Tinder Swipes Right on AI to Help Stop Harassment

On Tinder, an opening line can go south pretty quickly. Conversations can easily devolve into negging, harassment, cruelty—or worse. And while there are plenty of Instagram accounts dedicated to exposing these “Tinder nightmares,” when the company looked at its numbers, it found that users reported only a fraction of behavior that violated its community standards.

Now, Tinder is turning to artificial intelligence to help people dealing with grossness in the DMs. The popular online dating app will use machine learning to automatically screen for potentially offensive messages. If a message gets flagged in the system, Tinder will ask its recipient: “Does this bother you?” If the answer is yes, Tinder will direct them to its report form. The new feature is available in 11 countries and nine languages currently, with plans to eventually expand to every language and country where the app is used.

Major social media platforms like Facebook and Google have enlisted AI for years to help flag and remove violating content. It’s a necessary tactic to moderate the millions of things posted every day. Lately, companies have also started using AI to stage more direct interventions with potentially toxic users.
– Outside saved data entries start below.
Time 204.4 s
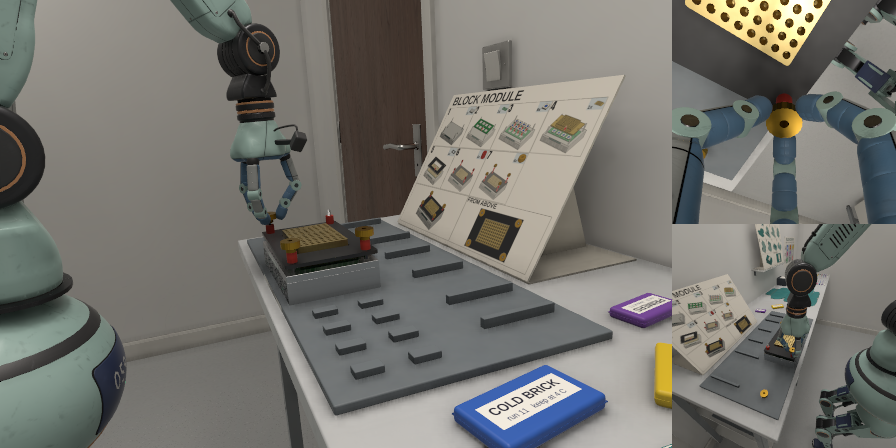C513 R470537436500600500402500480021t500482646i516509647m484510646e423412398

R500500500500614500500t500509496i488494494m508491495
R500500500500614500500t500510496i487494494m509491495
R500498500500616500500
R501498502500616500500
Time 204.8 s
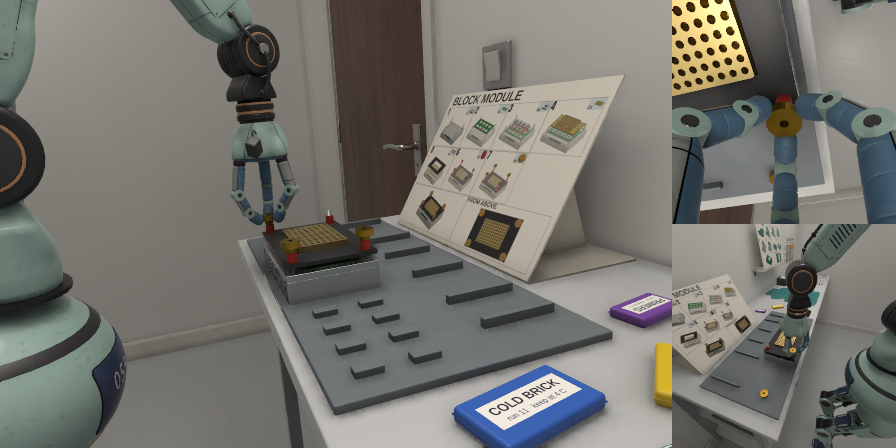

Instagram, for example, recently introduced a feature that detects bullying language and asks users, “Are you sure you want to post this?”

Tinder’s approach to trust and safety differs slightly because of the nature of the platform. The language that, in another context, might seem vulgar or offensive can be welcome in a dating context. “One person’s flirtation can very easily become another person’s offense, and context matters a lot,” says Rory Kozoll, Tinder’s head of trust and safety products.
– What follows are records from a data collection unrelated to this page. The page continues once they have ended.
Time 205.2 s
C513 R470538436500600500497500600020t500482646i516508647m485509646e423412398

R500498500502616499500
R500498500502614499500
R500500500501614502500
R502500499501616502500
That can make it difficult for an algorithm (or a human) to detect when someone crosses a line. Tinder approached the challenge by training its machine learning model on a trove of messages that users had already reported as inappropriate. Based on that initial data set, the algorithm works to find keywords and patterns that suggest a new message might also be offensive. As it’s exposed to more DMs, in theory, it gets better at predicting which ones are harmful—and which ones are not.
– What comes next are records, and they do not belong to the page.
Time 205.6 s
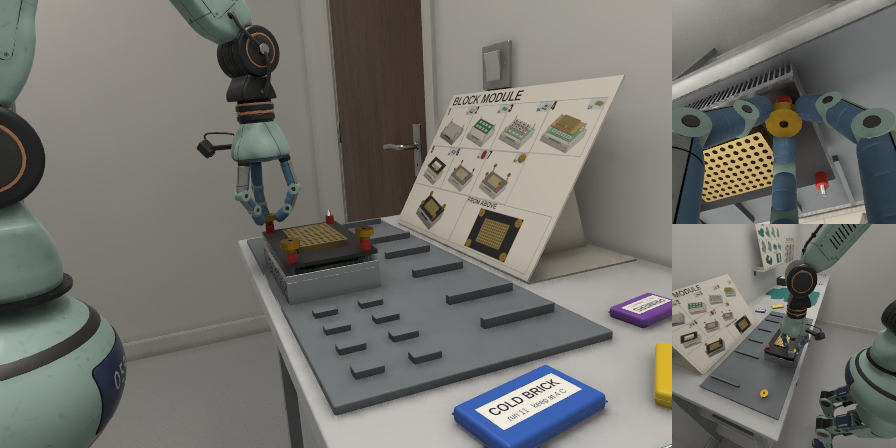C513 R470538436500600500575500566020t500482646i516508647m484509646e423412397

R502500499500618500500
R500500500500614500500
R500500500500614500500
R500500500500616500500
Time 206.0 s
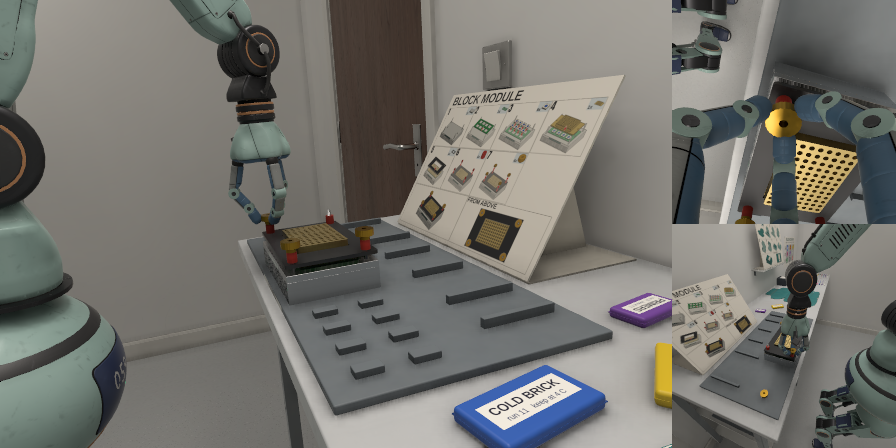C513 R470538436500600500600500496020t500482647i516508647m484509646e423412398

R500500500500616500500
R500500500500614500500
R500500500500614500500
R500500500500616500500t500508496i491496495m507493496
The success of machine learning models like this can be measured in two ways: recall, or how much the algorithm can catch; and precision, or how accurate it is at catching the right things. In Tinder’s case, where the context matters a lot, Kozoll says the algorithm has struggled with precision. Tinder tried coming up with a list of keywords to flag potentially inappropriate messages, but found that it didn’t account for the ways certain words can mean different things—like a difference between a message that says, “You must be freezing your butt off in Chicago” and another message that contains the phrase “your butt.”

Photograph: Tinder

Still, Tinder hopes to err on the side of asking if a message is bothersome even if the answer is “no.” Kozoll says that the same message might be offensive to one person, but totally innocuous to another—so it would rather surface anything that’s potentially problematic. (Plus, the algorithm can learn over time which messages are universally harmless from repeated “no”s.) Ultimately, Kozoll says, Tinder’s goal is to be able to personalize the algorithm, so that each Tinder user will have “a model that is custom built to her tolerances and her preferences.”

Online dating in general—not just Tinder—can come with a lot of creepiness, especially for women. In a 2016 Consumers’ Research survey of dating app users, more than half of women reported experiencing harassment, compared to 20 percent of men. And studies have consistently found that women are more likely than men to face sexual harassment on any online platform. In a 2017 Pew survey, 21 percent of women aged 18 to 29 reported being sexually harassed online, versus 9 percent of men in the same age group.